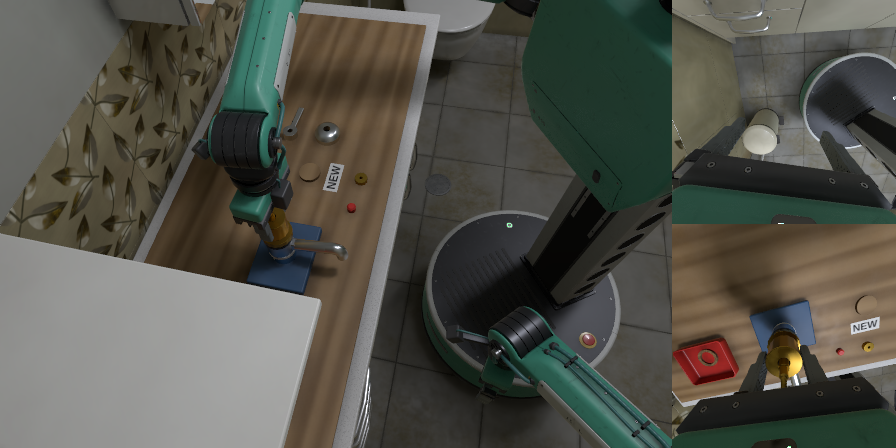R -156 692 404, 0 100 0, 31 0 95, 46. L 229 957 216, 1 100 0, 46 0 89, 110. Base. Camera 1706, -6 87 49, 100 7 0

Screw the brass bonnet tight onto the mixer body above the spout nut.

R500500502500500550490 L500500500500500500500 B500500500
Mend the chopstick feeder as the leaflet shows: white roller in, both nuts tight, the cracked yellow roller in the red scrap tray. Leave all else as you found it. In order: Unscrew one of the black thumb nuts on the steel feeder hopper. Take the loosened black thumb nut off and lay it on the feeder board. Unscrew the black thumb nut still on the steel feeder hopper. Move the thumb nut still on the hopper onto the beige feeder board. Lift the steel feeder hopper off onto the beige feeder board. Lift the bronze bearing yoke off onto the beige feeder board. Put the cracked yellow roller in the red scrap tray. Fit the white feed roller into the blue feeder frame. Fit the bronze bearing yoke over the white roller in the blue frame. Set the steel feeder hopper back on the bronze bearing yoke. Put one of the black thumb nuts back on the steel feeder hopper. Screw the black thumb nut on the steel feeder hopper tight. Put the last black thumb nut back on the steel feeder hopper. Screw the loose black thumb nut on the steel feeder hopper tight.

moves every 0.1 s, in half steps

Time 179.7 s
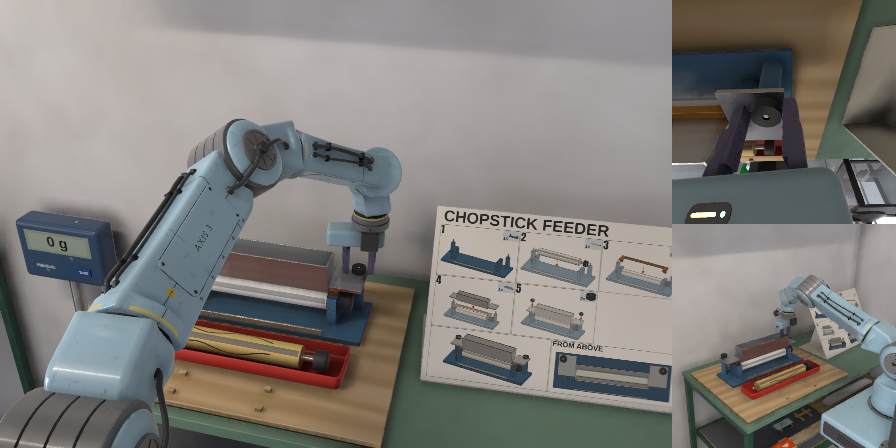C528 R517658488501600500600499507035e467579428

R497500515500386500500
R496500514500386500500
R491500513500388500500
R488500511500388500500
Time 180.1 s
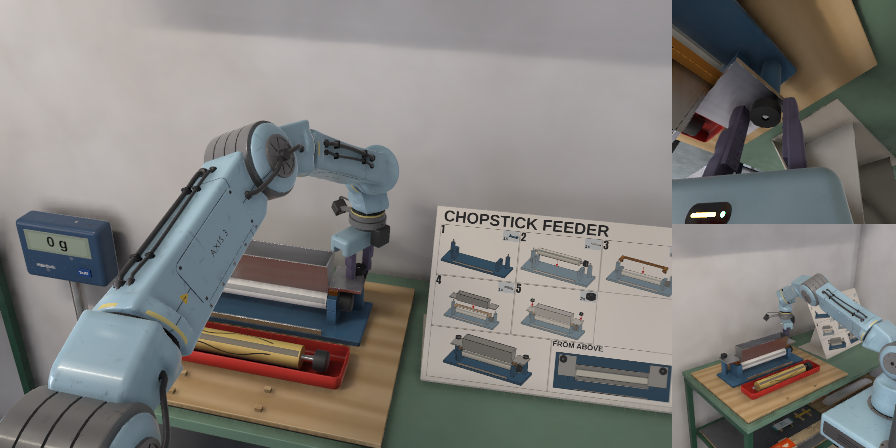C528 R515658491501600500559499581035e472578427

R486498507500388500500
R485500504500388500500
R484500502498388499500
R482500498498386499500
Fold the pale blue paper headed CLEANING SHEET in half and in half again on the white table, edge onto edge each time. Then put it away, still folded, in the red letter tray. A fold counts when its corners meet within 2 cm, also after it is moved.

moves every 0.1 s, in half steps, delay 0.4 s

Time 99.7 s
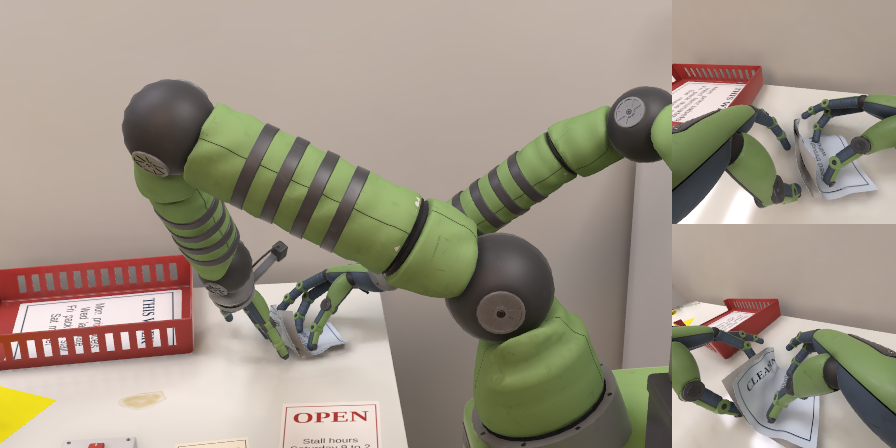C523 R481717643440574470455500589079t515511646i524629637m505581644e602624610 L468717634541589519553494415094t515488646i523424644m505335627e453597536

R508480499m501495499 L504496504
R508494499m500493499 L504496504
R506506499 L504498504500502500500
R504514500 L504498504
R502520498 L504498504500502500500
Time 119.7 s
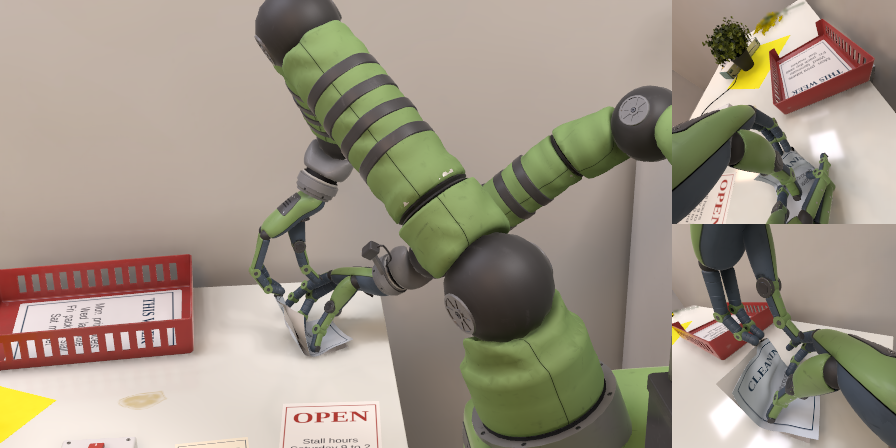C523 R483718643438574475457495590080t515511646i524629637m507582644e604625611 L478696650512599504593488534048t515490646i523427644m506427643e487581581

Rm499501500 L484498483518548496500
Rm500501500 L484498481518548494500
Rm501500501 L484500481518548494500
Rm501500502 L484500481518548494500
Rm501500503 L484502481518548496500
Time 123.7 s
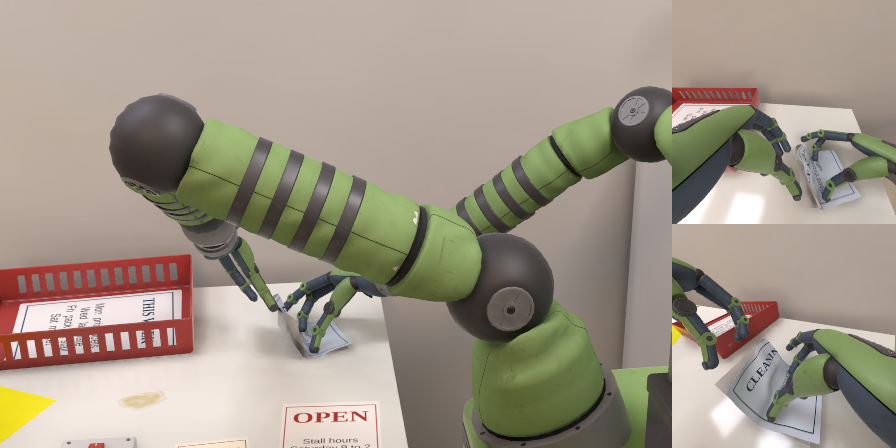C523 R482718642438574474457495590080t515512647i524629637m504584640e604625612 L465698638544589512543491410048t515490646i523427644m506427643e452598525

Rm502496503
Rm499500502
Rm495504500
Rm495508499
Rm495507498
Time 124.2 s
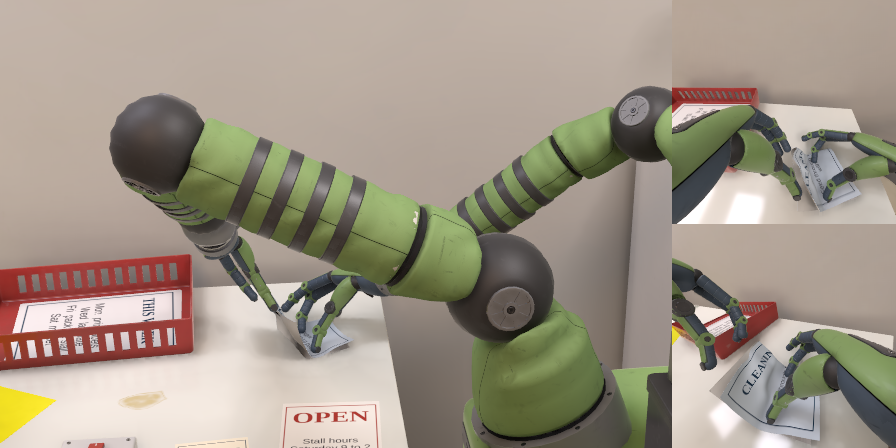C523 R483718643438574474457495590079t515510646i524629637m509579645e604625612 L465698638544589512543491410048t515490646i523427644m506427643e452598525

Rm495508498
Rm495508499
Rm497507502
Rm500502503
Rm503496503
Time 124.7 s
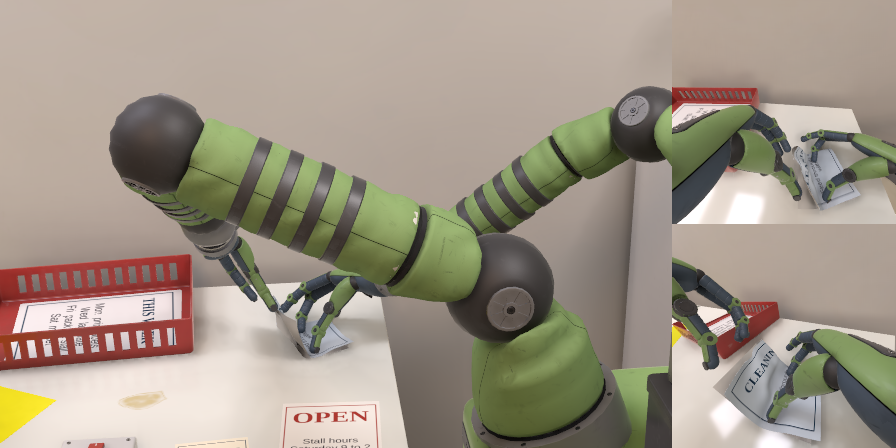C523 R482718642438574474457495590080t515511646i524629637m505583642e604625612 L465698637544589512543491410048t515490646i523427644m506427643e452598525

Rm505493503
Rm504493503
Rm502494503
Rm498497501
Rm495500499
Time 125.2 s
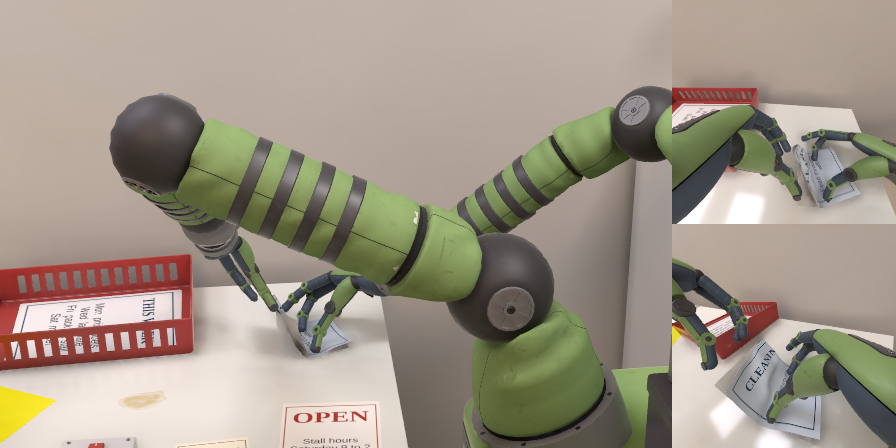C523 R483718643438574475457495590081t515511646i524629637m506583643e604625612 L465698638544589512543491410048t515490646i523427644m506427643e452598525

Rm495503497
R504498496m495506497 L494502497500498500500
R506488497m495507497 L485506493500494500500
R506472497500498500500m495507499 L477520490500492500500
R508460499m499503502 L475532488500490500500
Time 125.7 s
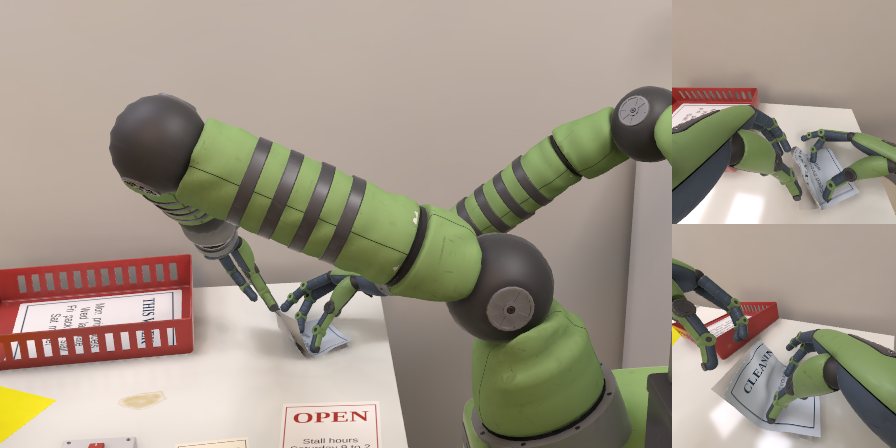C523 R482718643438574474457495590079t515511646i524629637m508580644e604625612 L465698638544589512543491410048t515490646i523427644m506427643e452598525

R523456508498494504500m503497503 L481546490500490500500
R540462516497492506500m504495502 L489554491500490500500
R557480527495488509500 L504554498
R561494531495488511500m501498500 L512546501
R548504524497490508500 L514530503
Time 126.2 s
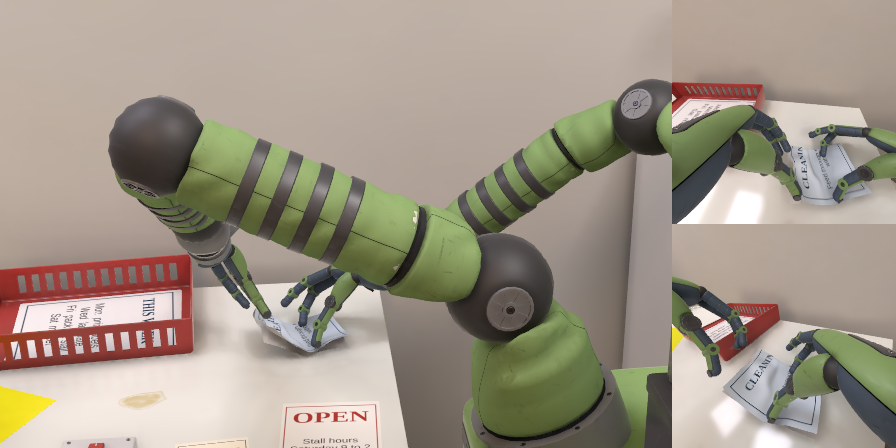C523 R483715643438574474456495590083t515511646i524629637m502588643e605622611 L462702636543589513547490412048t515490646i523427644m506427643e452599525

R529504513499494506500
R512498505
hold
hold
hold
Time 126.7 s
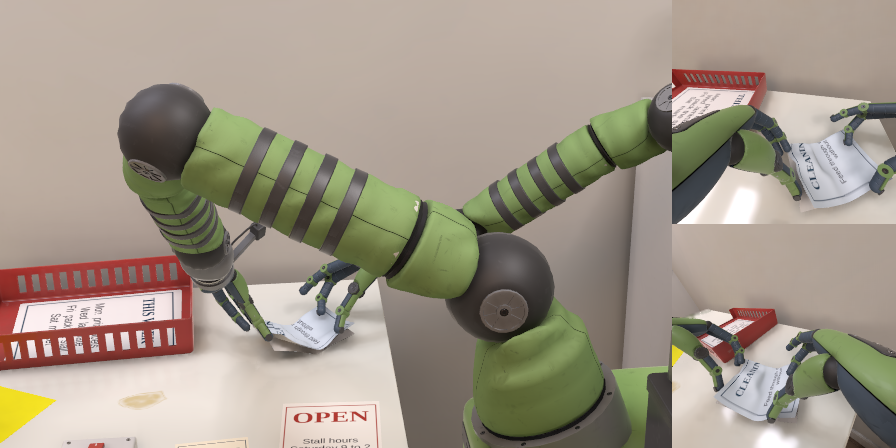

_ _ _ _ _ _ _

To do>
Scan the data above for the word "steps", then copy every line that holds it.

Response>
moves every 0.1 s, in half steps
moves every 0.1 s, in half steps, delay 0.4 s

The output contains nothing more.